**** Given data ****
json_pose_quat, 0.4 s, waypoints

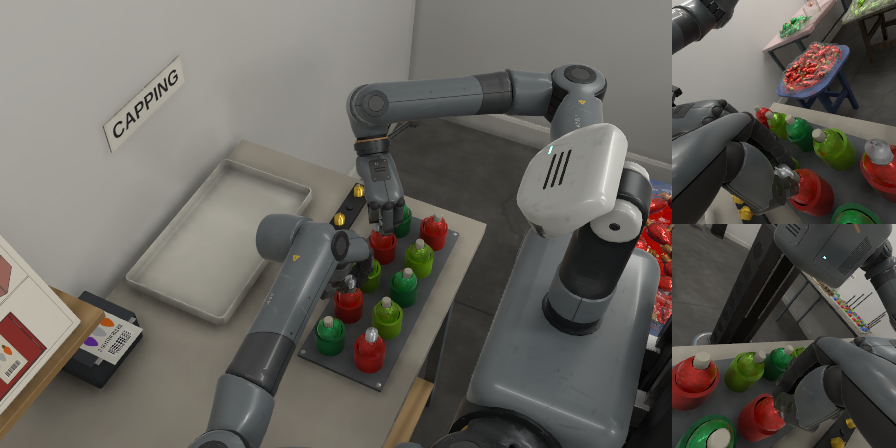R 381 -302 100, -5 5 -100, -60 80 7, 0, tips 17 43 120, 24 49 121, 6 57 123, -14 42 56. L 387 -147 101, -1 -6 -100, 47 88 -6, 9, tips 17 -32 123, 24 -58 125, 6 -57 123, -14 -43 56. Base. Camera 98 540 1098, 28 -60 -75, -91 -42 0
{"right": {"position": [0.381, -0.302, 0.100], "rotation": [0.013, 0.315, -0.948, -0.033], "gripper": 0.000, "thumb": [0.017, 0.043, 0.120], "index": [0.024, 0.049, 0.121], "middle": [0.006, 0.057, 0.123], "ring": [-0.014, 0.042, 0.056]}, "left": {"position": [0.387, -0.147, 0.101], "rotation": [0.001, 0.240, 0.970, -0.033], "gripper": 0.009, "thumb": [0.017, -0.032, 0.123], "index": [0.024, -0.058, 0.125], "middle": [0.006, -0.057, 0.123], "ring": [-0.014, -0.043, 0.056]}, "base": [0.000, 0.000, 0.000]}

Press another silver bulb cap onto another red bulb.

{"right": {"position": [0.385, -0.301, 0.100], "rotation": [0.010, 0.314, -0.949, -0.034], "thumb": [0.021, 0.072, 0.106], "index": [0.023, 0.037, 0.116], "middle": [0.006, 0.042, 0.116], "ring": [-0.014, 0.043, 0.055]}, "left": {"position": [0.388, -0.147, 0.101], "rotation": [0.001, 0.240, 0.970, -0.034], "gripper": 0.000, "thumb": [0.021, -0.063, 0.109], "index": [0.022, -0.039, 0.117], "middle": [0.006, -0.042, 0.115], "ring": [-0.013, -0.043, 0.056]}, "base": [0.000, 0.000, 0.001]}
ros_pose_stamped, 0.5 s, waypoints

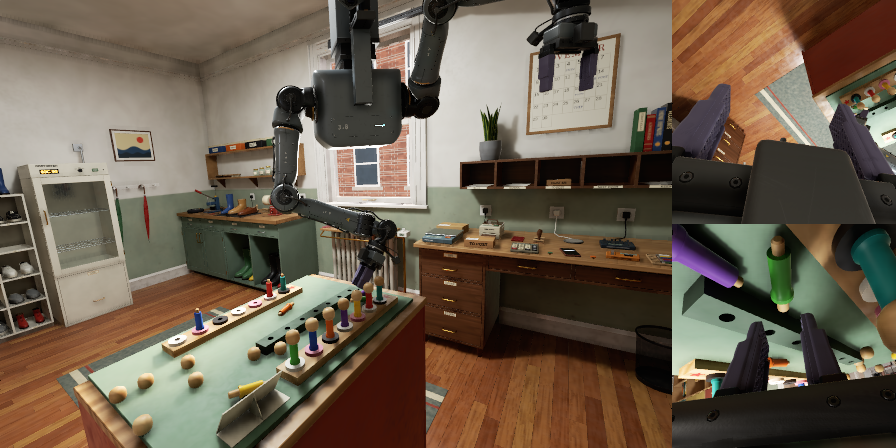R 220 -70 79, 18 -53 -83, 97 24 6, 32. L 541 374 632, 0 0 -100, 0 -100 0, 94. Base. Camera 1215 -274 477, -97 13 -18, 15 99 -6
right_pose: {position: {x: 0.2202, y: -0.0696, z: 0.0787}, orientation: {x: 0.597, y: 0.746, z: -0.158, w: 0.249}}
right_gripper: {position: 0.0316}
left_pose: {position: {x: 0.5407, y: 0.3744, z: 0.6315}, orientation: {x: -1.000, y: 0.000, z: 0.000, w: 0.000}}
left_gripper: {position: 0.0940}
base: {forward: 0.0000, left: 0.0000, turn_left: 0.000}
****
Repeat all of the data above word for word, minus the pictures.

json_pose_quat, 0.4 s, waypoints

R 381 -302 100, -5 5 -100, -60 80 7, 0, tips 17 43 120, 24 49 121, 6 57 123, -14 42 56. L 387 -147 101, -1 -6 -100, 47 88 -6, 9, tips 17 -32 123, 24 -58 125, 6 -57 123, -14 -43 56. Base. Camera 98 540 1098, 28 -60 -75, -91 -42 0
{"right": {"position": [0.381, -0.302, 0.100], "rotation": [0.013, 0.315, -0.948, -0.033], "gripper": 0.000, "thumb": [0.017, 0.043, 0.120], "index": [0.024, 0.049, 0.121], "middle": [0.006, 0.057, 0.123], "ring": [-0.014, 0.042, 0.056]}, "left": {"position": [0.387, -0.147, 0.101], "rotation": [0.001, 0.240, 0.970, -0.033], "gripper": 0.009, "thumb": [0.017, -0.032, 0.123], "index": [0.024, -0.058, 0.125], "middle": [0.006, -0.057, 0.123], "ring": [-0.014, -0.043, 0.056]}, "base": [0.000, 0.000, 0.000]}

Press another silver bulb cap onto another red bulb.

{"right": {"position": [0.385, -0.301, 0.100], "rotation": [0.010, 0.314, -0.949, -0.034], "thumb": [0.021, 0.072, 0.106], "index": [0.023, 0.037, 0.116], "middle": [0.006, 0.042, 0.116], "ring": [-0.014, 0.043, 0.055]}, "left": {"position": [0.388, -0.147, 0.101], "rotation": [0.001, 0.240, 0.970, -0.034], "gripper": 0.000, "thumb": [0.021, -0.063, 0.109], "index": [0.022, -0.039, 0.117], "middle": [0.006, -0.042, 0.115], "ring": [-0.013, -0.043, 0.056]}, "base": [0.000, 0.000, 0.001]}
ros_pose_stamped, 0.5 s, waypoints

R 220 -70 79, 18 -53 -83, 97 24 6, 32. L 541 374 632, 0 0 -100, 0 -100 0, 94. Base. Camera 1215 -274 477, -97 13 -18, 15 99 -6
right_pose: {position: {x: 0.2202, y: -0.0696, z: 0.0787}, orientation: {x: 0.597, y: 0.746, z: -0.158, w: 0.249}}
right_gripper: {position: 0.0316}
left_pose: {position: {x: 0.5407, y: 0.3744, z: 0.6315}, orientation: {x: -1.000, y: 0.000, z: 0.000, w: 0.000}}
left_gripper: {position: 0.0940}
base: {forward: 0.0000, left: 0.0000, turn_left: 0.000}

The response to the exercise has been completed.